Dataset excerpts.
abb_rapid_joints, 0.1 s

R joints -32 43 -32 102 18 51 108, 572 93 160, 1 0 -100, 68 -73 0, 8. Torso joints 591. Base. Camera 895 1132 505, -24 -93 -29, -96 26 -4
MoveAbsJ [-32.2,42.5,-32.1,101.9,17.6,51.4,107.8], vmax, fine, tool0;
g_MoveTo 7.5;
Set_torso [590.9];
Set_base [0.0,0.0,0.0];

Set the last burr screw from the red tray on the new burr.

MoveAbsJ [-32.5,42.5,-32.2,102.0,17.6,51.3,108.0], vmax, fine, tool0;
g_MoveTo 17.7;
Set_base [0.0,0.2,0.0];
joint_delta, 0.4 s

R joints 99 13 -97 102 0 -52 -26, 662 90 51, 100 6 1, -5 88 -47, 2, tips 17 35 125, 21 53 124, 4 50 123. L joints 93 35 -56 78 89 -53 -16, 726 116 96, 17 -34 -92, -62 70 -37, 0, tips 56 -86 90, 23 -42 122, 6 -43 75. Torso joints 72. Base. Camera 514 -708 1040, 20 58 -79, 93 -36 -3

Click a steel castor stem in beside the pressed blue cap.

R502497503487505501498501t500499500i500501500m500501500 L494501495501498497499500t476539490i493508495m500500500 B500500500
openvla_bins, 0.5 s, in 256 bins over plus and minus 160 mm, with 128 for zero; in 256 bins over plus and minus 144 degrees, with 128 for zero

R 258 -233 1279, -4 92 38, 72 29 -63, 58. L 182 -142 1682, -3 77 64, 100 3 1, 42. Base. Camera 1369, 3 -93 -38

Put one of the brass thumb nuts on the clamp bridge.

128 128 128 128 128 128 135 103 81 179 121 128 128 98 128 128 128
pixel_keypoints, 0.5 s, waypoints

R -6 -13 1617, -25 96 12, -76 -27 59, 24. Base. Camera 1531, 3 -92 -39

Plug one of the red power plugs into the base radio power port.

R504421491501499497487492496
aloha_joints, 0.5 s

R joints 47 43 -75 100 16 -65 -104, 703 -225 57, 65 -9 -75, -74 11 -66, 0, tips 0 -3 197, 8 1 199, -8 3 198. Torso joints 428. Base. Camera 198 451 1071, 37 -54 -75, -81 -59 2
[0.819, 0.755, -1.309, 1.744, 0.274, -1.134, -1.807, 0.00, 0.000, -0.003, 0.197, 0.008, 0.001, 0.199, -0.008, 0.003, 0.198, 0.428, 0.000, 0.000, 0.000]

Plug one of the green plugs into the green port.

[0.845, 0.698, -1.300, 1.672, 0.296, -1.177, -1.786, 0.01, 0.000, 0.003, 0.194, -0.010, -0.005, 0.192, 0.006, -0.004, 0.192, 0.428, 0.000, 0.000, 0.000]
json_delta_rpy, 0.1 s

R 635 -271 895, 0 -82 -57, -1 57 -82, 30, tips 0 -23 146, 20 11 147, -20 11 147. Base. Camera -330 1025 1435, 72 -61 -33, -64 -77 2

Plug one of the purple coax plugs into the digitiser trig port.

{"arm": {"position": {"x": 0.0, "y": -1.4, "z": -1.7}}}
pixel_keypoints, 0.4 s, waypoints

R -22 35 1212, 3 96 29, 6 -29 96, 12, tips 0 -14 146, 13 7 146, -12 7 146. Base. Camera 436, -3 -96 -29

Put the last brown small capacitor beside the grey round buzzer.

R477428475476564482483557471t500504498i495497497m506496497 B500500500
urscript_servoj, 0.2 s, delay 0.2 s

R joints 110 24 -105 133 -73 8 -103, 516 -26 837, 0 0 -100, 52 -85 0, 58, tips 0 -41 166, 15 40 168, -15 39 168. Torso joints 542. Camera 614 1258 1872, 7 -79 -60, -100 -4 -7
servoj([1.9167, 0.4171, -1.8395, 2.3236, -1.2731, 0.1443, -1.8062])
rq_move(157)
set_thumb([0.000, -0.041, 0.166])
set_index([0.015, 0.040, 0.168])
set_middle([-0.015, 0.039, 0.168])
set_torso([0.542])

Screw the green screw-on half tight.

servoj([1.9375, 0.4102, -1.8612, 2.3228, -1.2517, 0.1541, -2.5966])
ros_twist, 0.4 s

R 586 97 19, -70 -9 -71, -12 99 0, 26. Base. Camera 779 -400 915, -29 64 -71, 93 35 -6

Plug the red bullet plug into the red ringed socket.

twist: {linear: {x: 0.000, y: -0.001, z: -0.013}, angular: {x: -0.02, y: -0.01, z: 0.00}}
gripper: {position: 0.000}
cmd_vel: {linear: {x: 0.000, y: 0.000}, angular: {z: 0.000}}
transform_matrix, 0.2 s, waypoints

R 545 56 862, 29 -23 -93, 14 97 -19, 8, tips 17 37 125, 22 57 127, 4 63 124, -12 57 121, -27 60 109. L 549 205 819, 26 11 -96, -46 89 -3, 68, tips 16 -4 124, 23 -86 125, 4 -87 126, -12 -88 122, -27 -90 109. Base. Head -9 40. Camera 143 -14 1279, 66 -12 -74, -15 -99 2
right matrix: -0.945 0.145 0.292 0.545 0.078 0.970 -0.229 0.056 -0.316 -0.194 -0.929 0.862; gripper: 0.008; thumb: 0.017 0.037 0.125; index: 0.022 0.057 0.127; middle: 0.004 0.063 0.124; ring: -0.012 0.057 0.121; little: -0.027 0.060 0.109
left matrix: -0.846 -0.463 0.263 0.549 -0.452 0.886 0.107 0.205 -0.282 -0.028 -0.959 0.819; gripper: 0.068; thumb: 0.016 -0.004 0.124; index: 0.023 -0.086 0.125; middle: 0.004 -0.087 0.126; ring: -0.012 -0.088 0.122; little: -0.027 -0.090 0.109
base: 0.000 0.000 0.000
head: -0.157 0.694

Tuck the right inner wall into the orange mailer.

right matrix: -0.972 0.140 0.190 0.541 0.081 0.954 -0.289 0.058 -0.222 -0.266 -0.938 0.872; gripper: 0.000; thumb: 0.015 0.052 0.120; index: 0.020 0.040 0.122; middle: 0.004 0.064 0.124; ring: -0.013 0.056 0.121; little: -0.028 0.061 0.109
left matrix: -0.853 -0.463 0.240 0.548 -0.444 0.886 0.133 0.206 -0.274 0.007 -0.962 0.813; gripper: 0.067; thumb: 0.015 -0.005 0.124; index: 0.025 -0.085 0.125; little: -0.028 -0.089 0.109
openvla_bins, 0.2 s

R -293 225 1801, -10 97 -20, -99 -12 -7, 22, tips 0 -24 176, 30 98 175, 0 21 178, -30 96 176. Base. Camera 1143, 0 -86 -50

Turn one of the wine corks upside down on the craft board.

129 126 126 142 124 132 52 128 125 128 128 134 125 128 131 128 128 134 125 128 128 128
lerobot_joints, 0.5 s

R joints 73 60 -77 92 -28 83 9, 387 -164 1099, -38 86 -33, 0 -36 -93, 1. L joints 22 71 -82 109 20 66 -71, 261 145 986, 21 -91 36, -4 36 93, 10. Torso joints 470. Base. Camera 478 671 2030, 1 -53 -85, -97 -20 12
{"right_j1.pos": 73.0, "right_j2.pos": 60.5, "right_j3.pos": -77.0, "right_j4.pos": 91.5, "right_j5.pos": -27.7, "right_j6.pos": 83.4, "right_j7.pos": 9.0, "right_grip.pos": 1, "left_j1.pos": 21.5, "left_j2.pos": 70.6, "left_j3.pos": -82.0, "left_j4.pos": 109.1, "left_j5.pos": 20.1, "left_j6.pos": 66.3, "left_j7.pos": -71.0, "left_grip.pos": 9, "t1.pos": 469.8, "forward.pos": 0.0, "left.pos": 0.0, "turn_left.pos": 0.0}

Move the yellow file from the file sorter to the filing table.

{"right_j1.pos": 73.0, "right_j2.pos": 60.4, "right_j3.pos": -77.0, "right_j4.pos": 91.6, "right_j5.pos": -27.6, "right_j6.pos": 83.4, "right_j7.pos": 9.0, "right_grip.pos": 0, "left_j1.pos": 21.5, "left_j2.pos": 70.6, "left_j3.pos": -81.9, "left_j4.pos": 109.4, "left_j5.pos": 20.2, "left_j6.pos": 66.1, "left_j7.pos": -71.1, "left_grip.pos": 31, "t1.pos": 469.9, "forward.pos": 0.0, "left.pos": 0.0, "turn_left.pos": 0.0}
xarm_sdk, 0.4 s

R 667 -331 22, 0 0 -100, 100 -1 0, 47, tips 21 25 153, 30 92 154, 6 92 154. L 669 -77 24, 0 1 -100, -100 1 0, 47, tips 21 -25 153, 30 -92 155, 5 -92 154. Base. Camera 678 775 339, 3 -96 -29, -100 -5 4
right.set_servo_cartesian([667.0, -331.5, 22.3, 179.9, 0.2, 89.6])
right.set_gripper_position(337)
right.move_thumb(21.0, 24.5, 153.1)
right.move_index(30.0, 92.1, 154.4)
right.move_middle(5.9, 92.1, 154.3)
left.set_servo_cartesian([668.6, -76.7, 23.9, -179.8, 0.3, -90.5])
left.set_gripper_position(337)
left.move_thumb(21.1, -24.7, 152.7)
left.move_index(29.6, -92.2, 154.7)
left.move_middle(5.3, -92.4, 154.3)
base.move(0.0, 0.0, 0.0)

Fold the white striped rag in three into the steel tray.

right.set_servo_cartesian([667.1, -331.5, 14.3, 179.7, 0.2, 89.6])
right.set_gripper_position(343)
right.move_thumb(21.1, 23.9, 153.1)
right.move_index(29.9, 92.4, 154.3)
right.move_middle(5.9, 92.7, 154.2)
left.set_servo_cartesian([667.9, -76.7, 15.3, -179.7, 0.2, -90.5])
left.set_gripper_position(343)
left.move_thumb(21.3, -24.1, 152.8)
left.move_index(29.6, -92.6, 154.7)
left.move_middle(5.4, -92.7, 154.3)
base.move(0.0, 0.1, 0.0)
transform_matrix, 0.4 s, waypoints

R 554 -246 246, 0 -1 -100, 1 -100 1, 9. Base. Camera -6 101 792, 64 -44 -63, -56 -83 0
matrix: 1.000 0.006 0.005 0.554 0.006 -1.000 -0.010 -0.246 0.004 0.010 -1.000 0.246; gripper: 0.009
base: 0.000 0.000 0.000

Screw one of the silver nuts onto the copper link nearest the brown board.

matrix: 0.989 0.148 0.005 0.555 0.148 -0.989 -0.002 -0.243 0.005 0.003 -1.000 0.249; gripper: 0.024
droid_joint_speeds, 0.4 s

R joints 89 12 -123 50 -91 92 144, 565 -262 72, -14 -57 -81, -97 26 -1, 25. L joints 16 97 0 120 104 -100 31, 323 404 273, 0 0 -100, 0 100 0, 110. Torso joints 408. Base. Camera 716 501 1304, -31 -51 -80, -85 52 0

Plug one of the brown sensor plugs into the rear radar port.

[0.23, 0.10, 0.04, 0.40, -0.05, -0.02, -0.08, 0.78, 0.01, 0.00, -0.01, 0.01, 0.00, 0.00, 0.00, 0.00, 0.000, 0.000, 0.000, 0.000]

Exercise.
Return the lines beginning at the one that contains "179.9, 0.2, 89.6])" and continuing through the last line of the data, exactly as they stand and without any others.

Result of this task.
right.set_servo_cartesian([667.0, -331.5, 22.3, 179.9, 0.2, 89.6])
right.set_gripper_position(337)
right.move_thumb(21.0, 24.5, 153.1)
right.move_index(30.0, 92.1, 154.4)
right.move_middle(5.9, 92.1, 154.3)
left.set_servo_cartesian([668.6, -76.7, 23.9, -179.8, 0.3, -90.5])
left.set_gripper_position(337)
left.move_thumb(21.1, -24.7, 152.7)
left.move_index(29.6, -92.2, 154.7)
left.move_middle(5.3, -92.4, 154.3)
base.move(0.0, 0.0, 0.0)

Fold the white striped rag in three into the steel tray.

right.set_servo_cartesian([667.1, -331.5, 14.3, 179.7, 0.2, 89.6])
right.set_gripper_position(343)
right.move_thumb(21.1, 23.9, 153.1)
right.move_index(29.9, 92.4, 154.3)
right.move_middle(5.9, 92.7, 154.2)
left.set_servo_cartesian([667.9, -76.7, 15.3, -179.7, 0.2, -90.5])
left.set_gripper_position(343)
left.move_thumb(21.3, -24.1, 152.8)
left.move_index(29.6, -92.6, 154.7)
left.move_middle(5.4, -92.7, 154.3)
base.move(0.0, 0.1, 0.0)
transform_matrix, 0.4 s, waypoints

R 554 -246 246, 0 -1 -100, 1 -100 1, 9. Base. Camera -6 101 792, 64 -44 -63, -56 -83 0
matrix: 1.000 0.006 0.005 0.554 0.006 -1.000 -0.010 -0.246 0.004 0.010 -1.000 0.246; gripper: 0.009
base: 0.000 0.000 0.000

Screw one of the silver nuts onto the copper link nearest the brown board.

matrix: 0.989 0.148 0.005 0.555 0.148 -0.989 -0.002 -0.243 0.005 0.003 -1.000 0.249; gripper: 0.024
droid_joint_speeds, 0.4 s

R joints 89 12 -123 50 -91 92 144, 565 -262 72, -14 -57 -81, -97 26 -1, 25. L joints 16 97 0 120 104 -100 31, 323 404 273, 0 0 -100, 0 100 0, 110. Torso joints 408. Base. Camera 716 501 1304, -31 -51 -80, -85 52 0

Plug one of the brown sensor plugs into the rear radar port.

[0.23, 0.10, 0.04, 0.40, -0.05, -0.02, -0.08, 0.78, 0.01, 0.00, -0.01, 0.01, 0.00, 0.00, 0.00, 0.00, 0.000, 0.000, 0.000, 0.000]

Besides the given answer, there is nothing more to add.